The Economist dergisinin “Bazı kapaklarının Jacob Rothschild görmeden yayınlanmadığı” söylenir.

Aynı şekilde Der Spigel için de “Kapaklarını Pentagon görmeden yayınlanmaz!” denilir.

The Economist’i önemli kılan da bu iki özelliğidir. Yani sahibi ve ince çalışmalarla sunduğu kapakları.

Dergide 2020’nin önemli kapaklarından birkaçının başlığına bakıldığında verdiği önemli mesajlar daha iyi anlaşılır,

-“Main street ile Wall Street arasındaki uçurumu anlatan ve bu iki ismi uçurumun iki yakasında gösteren bir kapak”

-“Güle güle küresellik, kendine yetmenin tehlikeli cazibesi”

-“Büyük hükümet (Yani küresel bir yönetim modeli)

-“Çin kazanıyor mu? Covid 19’un Jeopolitik sonuçları”

-“Hastalıktan sonra borç. Ele geçirme gücü olan bir pandemi”

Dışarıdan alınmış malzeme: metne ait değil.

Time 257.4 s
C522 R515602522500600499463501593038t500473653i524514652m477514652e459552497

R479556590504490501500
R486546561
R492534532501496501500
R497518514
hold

Ve belki de en manidar kapak: “Her şey kontrol altında” deyip elindeki ipin ucunda tasmayla bir köpeği tutan bir insanın boğazına aynı şekilde tasma geçirilmiş ve bir iple tutulduğunu gösteren kapak oldu. Ancak bu insanı tutan kişi (sistem) görünmüyor.

Bu konularla ilgilenenlere her yılın son ayının kapağı(sonraki yılla ilgili ipuçları veriyor diye) tartışılır.

Tabii dünyayı sarsan önemli olaylardan sonra yayınlanan sayılar da mesaj doludur.

Doğrusu “Beşer Planında” bu dergi ile önemli mesajlar verildiği ve adım adım bu mesajların birer plana dönüştürüldüğü bir gerçektir.

Nitekim Uluslararası ilişkileri anlamak için her ne kadar akademik çalışmaların konusu olmasa da bu iki derginin mesajlarını yakından takip etmekte fayda var.

Tüm bunlarla birlikte artık hiçbir şeyin eskisi gibi olmadığını da belirtmek gerekir.

H.Ford “Eğer Amerikalılar bizim ekonomiyi nasıl yönettiğimizi bilseler sabaha ihtilal yaparlardı” diyor.

Bugün görünen o ki bazı ulus devletler küreselcilerin “Kör gözüne parmak” dercesine yürüttükleri projelerinden sıkıldıkları anlaşılıyor.

Hele hele bu küreselci sermaye sahiplerine yaklaşık 50 trilyon $ borçlanmış ve faizin faizini ödemek için yine borç almak zorunda kalan ABD ve Avrupa ülkelerinin ulusalcıları son bir çırpınışla bir şeyler yapmaya çalışıyorlar. Nitekim Der Spigel’in kapaklarında

-“Yola koyulma(vakti)”

–“Trump’ın zafer edasıyla yürürken arkasında yangın yerine dönmüş bir kapak resmi” vermesi organize olmuş Batılı Milliyetçilerin(Ulusalcıların) bu küreselcilere karşı harekete geçtiklerini gösteriyor.

Beşer planında bunlar sürüp giderken her şeyin varıp duracağı yerin ilahi mizan olacağını da unutmamak gerek.